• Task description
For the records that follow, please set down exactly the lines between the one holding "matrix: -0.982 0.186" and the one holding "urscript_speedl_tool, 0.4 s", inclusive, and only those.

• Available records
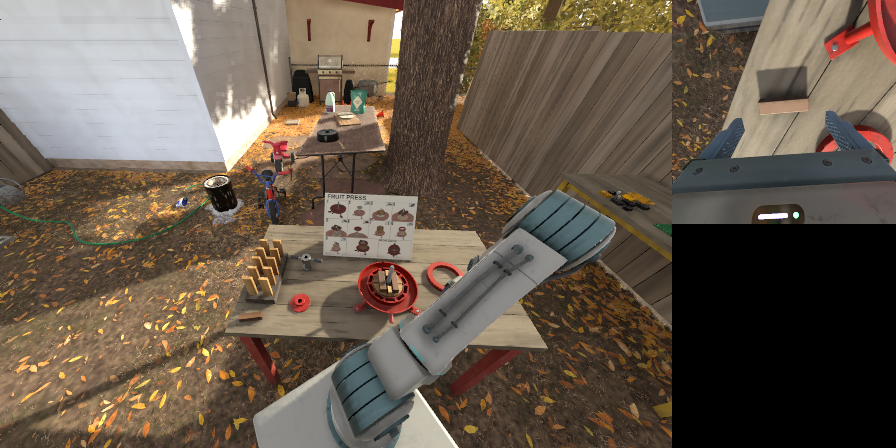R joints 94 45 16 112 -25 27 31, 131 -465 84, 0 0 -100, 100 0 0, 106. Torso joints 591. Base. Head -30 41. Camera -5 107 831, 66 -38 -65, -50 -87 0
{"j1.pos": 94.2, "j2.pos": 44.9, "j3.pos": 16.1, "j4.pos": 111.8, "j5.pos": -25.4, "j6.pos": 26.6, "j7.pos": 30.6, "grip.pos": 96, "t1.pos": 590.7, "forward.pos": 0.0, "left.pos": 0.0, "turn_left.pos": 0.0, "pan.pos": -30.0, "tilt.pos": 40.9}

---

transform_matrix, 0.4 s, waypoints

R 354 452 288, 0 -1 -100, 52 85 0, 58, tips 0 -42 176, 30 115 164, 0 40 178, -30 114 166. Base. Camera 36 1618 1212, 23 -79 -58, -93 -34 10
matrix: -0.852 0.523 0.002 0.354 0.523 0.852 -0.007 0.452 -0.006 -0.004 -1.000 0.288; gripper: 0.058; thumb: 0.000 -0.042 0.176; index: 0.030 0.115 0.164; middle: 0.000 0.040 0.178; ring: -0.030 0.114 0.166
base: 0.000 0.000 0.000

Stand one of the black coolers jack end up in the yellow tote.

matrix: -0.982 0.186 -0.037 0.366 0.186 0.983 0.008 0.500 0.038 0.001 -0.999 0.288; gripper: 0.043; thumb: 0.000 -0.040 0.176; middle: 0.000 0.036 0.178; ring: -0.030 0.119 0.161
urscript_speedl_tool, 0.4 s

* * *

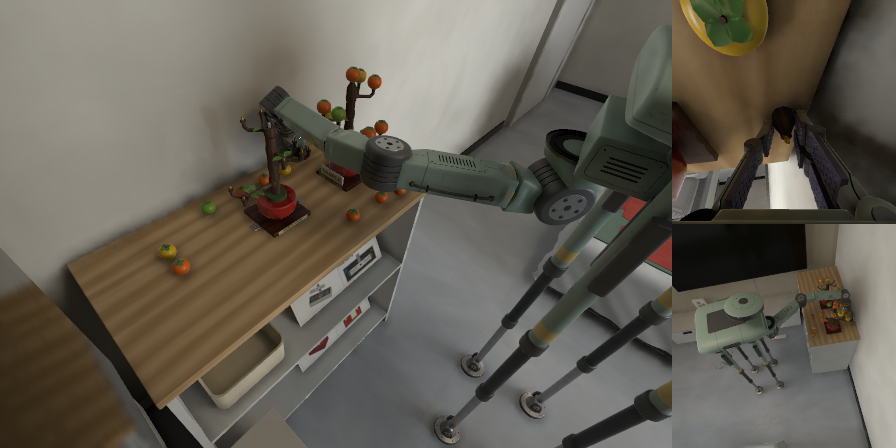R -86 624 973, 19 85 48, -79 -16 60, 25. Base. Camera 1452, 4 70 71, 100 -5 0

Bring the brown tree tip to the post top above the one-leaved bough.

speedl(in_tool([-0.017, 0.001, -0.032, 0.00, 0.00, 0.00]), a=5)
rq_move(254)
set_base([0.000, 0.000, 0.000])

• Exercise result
matrix: -0.982 0.186 -0.037 0.366 0.186 0.983 0.008 0.500 0.038 0.001 -0.999 0.288; gripper: 0.043; thumb: 0.000 -0.040 0.176; middle: 0.000 0.036 0.178; ring: -0.030 0.119 0.161
urscript_speedl_tool, 0.4 s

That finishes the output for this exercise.